Mr. Irwine, who was involuntarily uttering his own thoughts rather than addressing Bartle Massey in the last sentence, had in his mind the possibility that the spirit of vengeance to-wards Arthur, which was the form Adam's anguish was continually taking, might make him seek an encounter that was likely to end more fatally than the one in the Grove. This possibility heightened the anxiety with which he looked forward to Arthur's arrival. But Bartle thought Mr. Irwine was referring to suicide, and his face wore a new alarm.

"I'll tell you what I have in my head, sir," he said, "and I hope you'll approve of it. I'm going to shut up my school — if the scholars come, they must go back again, that's all — and I shall go to Stoniton and look after Adam till this business is over. I'll pretend I'm come to look on at the assizes; he can't object to that. What do you think about it, sir?"
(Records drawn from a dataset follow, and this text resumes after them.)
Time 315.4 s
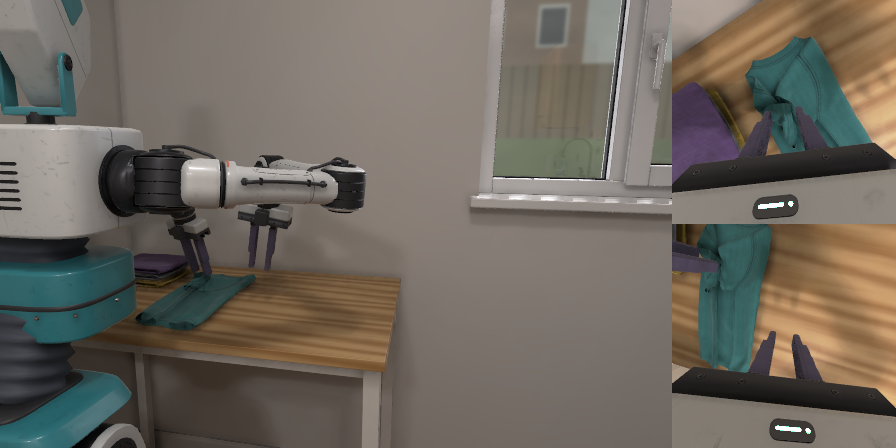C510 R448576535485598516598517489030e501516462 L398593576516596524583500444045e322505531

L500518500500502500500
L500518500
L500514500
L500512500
"Well," said Mr. Irwine, rather hesitatingly, "there would be some real advantages in that . . . and I honour you for your friendship towards him, Bartle. But . . . you must be careful what you say to him, you know. I'm afraid you have too little fellow-feeling in what you consider his weakness about Hetty."

"Trust to me, sir — trust to me. I know what you mean. I've been a fool myself in my time, but that's between you and me. I shan't thrust myself on him only keep my eye on him, and see that he gets some good food, and put in a word here and there."
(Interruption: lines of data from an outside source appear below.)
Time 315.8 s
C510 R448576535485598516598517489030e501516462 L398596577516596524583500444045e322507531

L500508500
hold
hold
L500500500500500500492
"Then," said Mr. Irwine, reassured a little as to Bartle's discretion, "I think you'll be doing a good deed; and it will be well for you to let Adam's mother and brother know that you're going."

"Yes, sir, yes," said Bartle, rising, and taking off his spectacles, "I'll do that, I'll do that; though the mother's a whimpering thing — I don't like to come within earshot of her; however, she's a straight-backed, clean woman, none of your slatterns. I wish you good-bye, sir, and thank you for the time you've spared me. You're everybody's friend in this business — everybody's friend. It's a heavy weight you've got on your shoulders."

"Good-bye, Bartle, till we meet at Stoniton, as I daresay we shall."

Bartle hurried away from the rectory, evading Carroll's conversational advances, and saying in an exasperated tone to Vixen, whose short legs pattered beside him on the gravel, "Now, I shall be obliged to take you with me, you good-for-nothing woman. You'd go fretting yourself to death if I left you — you know you would, and perhaps get snapped up by some tramp. And you'll be running into bad company, I expect, putting your nose in every hole and corner where you've no business! But if you do anything disgraceful, I'll disown you — mind that, madam, mind that!"